The ‘Cowgirls of Color’ is one of the country’s first African American women’s rodeo squad. The women come from D.C. and Maryland and train in Calvert County, Md.
Two years into her love affair and Kish Bowles is still riding high.
“I absolutely love it,” she said. “When I talk about it I get emotional - it’s a tingly feeling. It evolved my life and helped my life and helped me to grow as a woman and get through the grieving process,” she explained. “I used to come here depressed and no one knew but as I rode it got better and better and better.”
To truly understand why, we have to go back to the black and white westerns she would watch with her mom as a child.
“I found out after she passed that she used to ride. She had a horse and I never knew."
Her mom would also always attend the Bill Picket Rodeos – the country’s only all black rodeo.
“She would go every year and ask me to go and one year I did go and we were sitting in the audience and there were only two or three women in the entire rodeo. I remember sitting there thinking I would love to do that one day. I wonder how they learned to do that,” Bowles recalled, “and my mother passed two or three years after that and two years later, I was in that rodeo with these girls.”
They are the Cowgirls of Color, one of the country’s first African American women’s rodeo squad based right here in Prince George’s and Calvert Counties, some members even hail from Southeast, D.C.
Pinky Britt, KB, and her sister Pennie.
“I’ve never seen horses in the city unless it was a police officer,” said Selina “Pennie” Brown, “so to be able to ride horses and be a part of this cowboy community and go to rodeos it’s like, ‘how did this happen?’’
Three of the four-member relay team just started riding competitively two years ago, when they met veteran horseman Dr.

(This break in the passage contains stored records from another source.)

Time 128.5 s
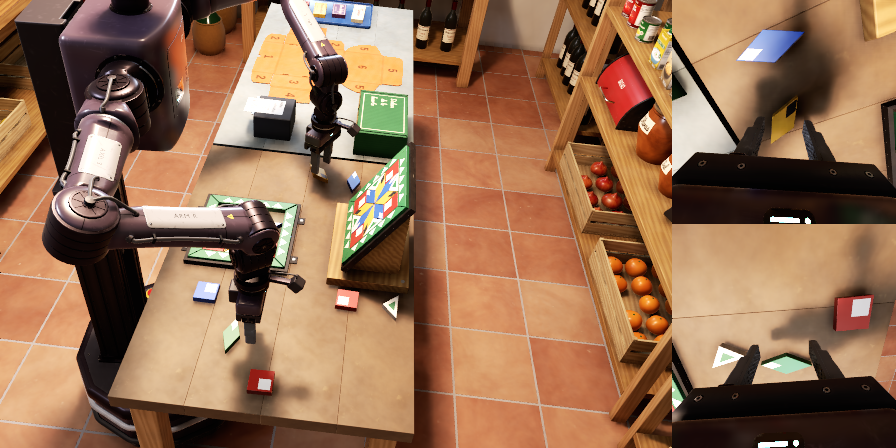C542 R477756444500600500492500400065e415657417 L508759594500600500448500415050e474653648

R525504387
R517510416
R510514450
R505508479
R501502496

Ray Charles Lockamy who offered to train them.
Sandra Dorsey, who goes by Pinky, returned to her roots: she competed as a teenager.
“I found myself again,” she said.
“It’s my teammates who push me it’s my teammates that give me confidence,” said Brittaney Logan.

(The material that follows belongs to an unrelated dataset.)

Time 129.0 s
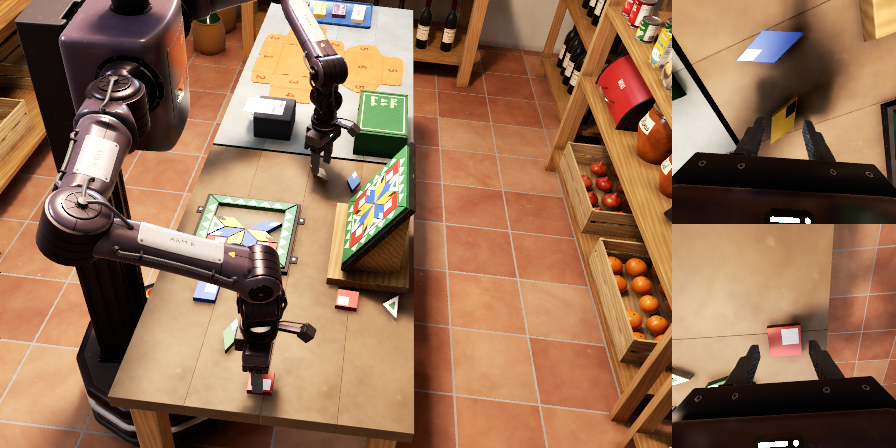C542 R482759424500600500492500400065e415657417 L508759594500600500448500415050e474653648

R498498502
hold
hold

The cowgirls are not only competitors, they’re mentor, inspirations, and teachers for first timers of all ages. They hope to spread the love of horses to young black girls and share the lessons they learned.
“The goal is to be able to reach out community and our sisters,” said Brown, “unite and help these horses and let the horses help us.”
KB Bowles said riding gives her a sense of “empowerment, courage, and freedom” she would like to pass on to the younger generation who may come up after her.
When they’re not riding the cowgirls have day jobs in fashion, pet grooming, baking and mentoring.
Selina Brown has a non-profit afterschool program in Southeast, D.C. and is now focusing on horse riding.
The cowgirls typically compete locally, but have been invited to attend rodeos around the country. They are raising money and looking for sponsorship.